Time course after chemoradiotherapy. CRP, C-reactive protein (mg/dL); RBC, red blood cell transfusion; BPT, blood platelet transfusion.

Discussion

We report the case of therapy-related AML that developed 2 months after chemoradiotherapy for esophageal cancer. There are two important clinical findings of this case study. First, therapy-related AML may occur during the acute phase of chemoradiotherapy, which mimics prolonged pancytopenia after chemoradiotherapy. Second, the existence of myelodysplastic syndrome may accelerate the onset of therapy-related AML.

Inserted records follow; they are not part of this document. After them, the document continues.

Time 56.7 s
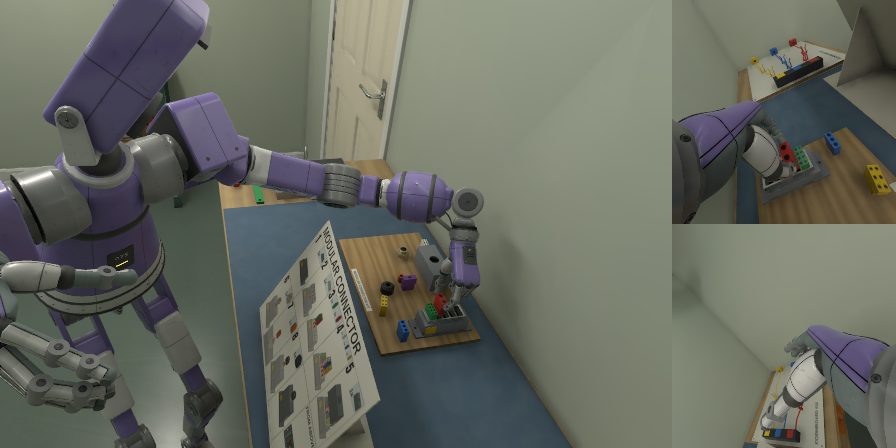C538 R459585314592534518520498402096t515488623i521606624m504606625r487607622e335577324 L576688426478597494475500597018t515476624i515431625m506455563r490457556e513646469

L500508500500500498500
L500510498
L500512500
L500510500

Therapy-related AML may develop during the acute phase of chemoradiotherapy for esophageal cancer. Pancytopenia including leukocytopenia and general fatigue are the initial signs of AML [8]. Similarly, leukocytopenia and general fatigue are also common acute adverse events in chemoradiotherapy for esophageal cancer [9, 10]. Persistent pancytopenia with general fatigue due to AML is potentially misunderstood as a prolonged acute hematological adverse event after chemoradiotherapy. Previously, the development of therapy-related AML during the acute phase of chemoradiotherapy has not been reported. Therapy-related AML may develop as an acute adverse event of chemoradiotherapy for esophageal cancer. In case of prolonged pancytopenia with general fatigue after chemoradiotherapy, bone marrow biopsy is necessary to rule out hematological malignancy even during the acute phase of chemoradiotherapy.

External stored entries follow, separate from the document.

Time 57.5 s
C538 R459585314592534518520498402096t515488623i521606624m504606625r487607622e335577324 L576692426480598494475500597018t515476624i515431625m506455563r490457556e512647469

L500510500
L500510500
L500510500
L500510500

The early onset of therapy-related AML might be associated with myelodysplastic syndrome. In the present case study, chromosomal test showed a complex karyotype involving three or more chromosomes or chromosomal arms/segments. A complex karyotype is not common in de novo AML, but it is in myelodysplastic syndrome-overt AML [11]. The chromosomal abnormality +8 is frequently observed in myelodysplastic syndrome [12]. Mild macrocytic anemia without leukopenia and thrombocytopenia are common laboratory findings in asymptomatic myelodysplastic syndrome [13]. These findings possibly support the existence of myelodysplastic syndrome in our patient. DNA damages due to chemoradiotherapy result in chromosomal instability [14]; this might possibly have accelerated the unusual onset of therapy-related AML in our patient.

In conclusion, therapy-related AML may develop during the acute phase of chemoradiotherapy, which may accelerate the onset of myelodysplastic-overt AML. Bone marrow biopsy is necessary even during the acute phase when prolonged pancytopenia with general fatigue exists after chemoradiotherapy.

Statement of Ethics

This study was conducted in accordance with the Declaration of Helsinki and Ethical Guidelines for Medical and Health Research Involving Human Subjects in Japan. General written consent for the use of clinical data for research purposes was obtained from the patient before starting radiotherapy.

Disclosure Statement

The authors have no conflicts of interest.

Funding Sources

This work was supported by Grants-in-Aid for Scientific Research from the Ministry of Education, Culture, Sports, Science, and Technology of Japan under Grant number 17 K16434.

Author Contributions

Shinya Hiraoka and Katsuyuki Sakanaka participated in the study design, performed treatment, acquired data, and drafted the manuscript. Takahiro Iwai, Kota Fujii, and Hiroyuki Inoo performed treatment and radiotherapy planning. Hiroyuki Inoo and Takashi Mizowaki provided writing assistance of the manuscript. All authors read and approved the final manuscript.